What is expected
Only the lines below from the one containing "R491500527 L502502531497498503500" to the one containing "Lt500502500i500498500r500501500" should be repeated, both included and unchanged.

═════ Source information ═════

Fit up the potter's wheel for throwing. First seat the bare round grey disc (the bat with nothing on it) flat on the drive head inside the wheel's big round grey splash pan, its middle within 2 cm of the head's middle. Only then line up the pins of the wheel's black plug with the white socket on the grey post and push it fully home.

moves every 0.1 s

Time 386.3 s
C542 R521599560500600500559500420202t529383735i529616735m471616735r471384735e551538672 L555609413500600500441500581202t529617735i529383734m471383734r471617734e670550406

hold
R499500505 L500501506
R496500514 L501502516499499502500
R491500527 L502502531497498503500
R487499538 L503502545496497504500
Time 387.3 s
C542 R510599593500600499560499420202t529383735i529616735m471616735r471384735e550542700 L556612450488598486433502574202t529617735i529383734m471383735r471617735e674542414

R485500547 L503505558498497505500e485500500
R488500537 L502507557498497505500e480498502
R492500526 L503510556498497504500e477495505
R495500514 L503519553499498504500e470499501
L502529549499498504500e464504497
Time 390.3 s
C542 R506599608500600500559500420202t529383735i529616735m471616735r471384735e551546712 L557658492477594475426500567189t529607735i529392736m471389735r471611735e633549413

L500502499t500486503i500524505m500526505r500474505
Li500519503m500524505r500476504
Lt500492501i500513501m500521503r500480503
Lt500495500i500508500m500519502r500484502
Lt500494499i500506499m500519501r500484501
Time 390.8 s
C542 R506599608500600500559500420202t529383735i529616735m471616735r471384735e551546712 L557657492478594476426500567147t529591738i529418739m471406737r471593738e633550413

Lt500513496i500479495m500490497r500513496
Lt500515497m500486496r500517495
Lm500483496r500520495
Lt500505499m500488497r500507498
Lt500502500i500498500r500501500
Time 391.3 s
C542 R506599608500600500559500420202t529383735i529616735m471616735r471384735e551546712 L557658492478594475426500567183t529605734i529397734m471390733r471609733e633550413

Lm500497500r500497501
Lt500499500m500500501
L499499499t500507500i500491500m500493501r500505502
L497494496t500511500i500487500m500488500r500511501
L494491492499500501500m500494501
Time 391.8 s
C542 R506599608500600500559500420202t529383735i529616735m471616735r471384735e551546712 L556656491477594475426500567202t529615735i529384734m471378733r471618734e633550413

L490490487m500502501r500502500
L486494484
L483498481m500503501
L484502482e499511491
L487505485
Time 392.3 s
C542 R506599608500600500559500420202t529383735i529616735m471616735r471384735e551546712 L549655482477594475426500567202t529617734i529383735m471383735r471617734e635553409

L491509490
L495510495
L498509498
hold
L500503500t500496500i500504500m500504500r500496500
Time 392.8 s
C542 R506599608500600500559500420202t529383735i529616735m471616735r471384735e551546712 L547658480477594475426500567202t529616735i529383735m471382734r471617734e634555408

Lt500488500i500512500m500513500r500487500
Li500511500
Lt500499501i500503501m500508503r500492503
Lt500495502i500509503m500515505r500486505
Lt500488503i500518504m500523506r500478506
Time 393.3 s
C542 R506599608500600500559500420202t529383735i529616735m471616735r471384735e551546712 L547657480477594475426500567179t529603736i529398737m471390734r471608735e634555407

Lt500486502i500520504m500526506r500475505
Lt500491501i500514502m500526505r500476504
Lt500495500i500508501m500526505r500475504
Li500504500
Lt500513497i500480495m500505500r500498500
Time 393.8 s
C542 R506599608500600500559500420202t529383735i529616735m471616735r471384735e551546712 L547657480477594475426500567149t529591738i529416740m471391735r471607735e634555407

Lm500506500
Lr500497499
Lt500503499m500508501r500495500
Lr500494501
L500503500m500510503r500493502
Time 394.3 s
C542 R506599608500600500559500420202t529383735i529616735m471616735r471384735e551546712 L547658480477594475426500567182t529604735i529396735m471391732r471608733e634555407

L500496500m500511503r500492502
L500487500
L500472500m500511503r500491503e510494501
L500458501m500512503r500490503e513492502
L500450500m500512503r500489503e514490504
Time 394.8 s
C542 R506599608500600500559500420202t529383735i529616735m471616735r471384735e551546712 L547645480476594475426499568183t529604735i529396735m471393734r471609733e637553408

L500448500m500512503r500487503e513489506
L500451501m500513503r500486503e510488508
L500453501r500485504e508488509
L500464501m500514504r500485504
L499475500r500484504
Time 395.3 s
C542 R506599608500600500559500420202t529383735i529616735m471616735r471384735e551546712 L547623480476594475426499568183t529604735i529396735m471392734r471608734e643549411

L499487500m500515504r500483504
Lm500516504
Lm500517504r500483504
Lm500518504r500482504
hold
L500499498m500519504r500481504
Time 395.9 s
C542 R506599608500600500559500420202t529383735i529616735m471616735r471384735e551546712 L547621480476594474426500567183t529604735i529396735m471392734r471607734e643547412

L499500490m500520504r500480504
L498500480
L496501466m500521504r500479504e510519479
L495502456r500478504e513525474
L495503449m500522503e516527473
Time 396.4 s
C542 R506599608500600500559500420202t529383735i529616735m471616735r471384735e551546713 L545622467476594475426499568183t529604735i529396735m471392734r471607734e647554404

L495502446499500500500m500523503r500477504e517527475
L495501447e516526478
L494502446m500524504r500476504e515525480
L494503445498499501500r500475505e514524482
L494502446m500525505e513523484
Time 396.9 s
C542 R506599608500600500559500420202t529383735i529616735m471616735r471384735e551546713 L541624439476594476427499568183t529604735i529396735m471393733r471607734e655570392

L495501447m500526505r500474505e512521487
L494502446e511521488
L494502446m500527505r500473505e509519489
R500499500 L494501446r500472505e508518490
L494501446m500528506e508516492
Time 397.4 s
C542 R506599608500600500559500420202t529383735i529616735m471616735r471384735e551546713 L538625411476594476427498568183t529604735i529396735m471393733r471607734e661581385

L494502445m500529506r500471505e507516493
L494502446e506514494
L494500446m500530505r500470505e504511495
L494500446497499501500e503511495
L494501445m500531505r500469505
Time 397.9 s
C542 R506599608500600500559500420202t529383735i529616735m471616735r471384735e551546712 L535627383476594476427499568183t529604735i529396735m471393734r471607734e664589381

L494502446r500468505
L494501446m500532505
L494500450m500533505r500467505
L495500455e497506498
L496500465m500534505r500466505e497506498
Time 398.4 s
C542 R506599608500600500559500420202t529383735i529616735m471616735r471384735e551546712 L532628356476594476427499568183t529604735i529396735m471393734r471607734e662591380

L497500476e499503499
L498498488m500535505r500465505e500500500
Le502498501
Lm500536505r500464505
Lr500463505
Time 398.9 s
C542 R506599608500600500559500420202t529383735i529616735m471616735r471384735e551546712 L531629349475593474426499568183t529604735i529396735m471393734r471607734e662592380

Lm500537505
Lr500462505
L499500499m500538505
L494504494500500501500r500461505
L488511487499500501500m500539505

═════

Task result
R491500527 L502502531497498503500
R487499538 L503502545496497504500
Time 387.3 s
C542 R510599593500600499560499420202t529383735i529616735m471616735r471384735e550542700 L556612450488598486433502574202t529617735i529383734m471383735r471617735e674542414

R485500547 L503505558498497505500e485500500
R488500537 L502507557498497505500e480498502
R492500526 L503510556498497504500e477495505
R495500514 L503519553499498504500e470499501
L502529549499498504500e464504497
Time 390.3 s
C542 R506599608500600500559500420202t529383735i529616735m471616735r471384735e551546712 L557658492477594475426500567189t529607735i529392736m471389735r471611735e633549413

L500502499t500486503i500524505m500526505r500474505
Li500519503m500524505r500476504
Lt500492501i500513501m500521503r500480503
Lt500495500i500508500m500519502r500484502
Lt500494499i500506499m500519501r500484501
Time 390.8 s
C542 R506599608500600500559500420202t529383735i529616735m471616735r471384735e551546712 L557657492478594476426500567147t529591738i529418739m471406737r471593738e633550413

Lt500513496i500479495m500490497r500513496
Lt500515497m500486496r500517495
Lm500483496r500520495
Lt500505499m500488497r500507498
Lt500502500i500498500r500501500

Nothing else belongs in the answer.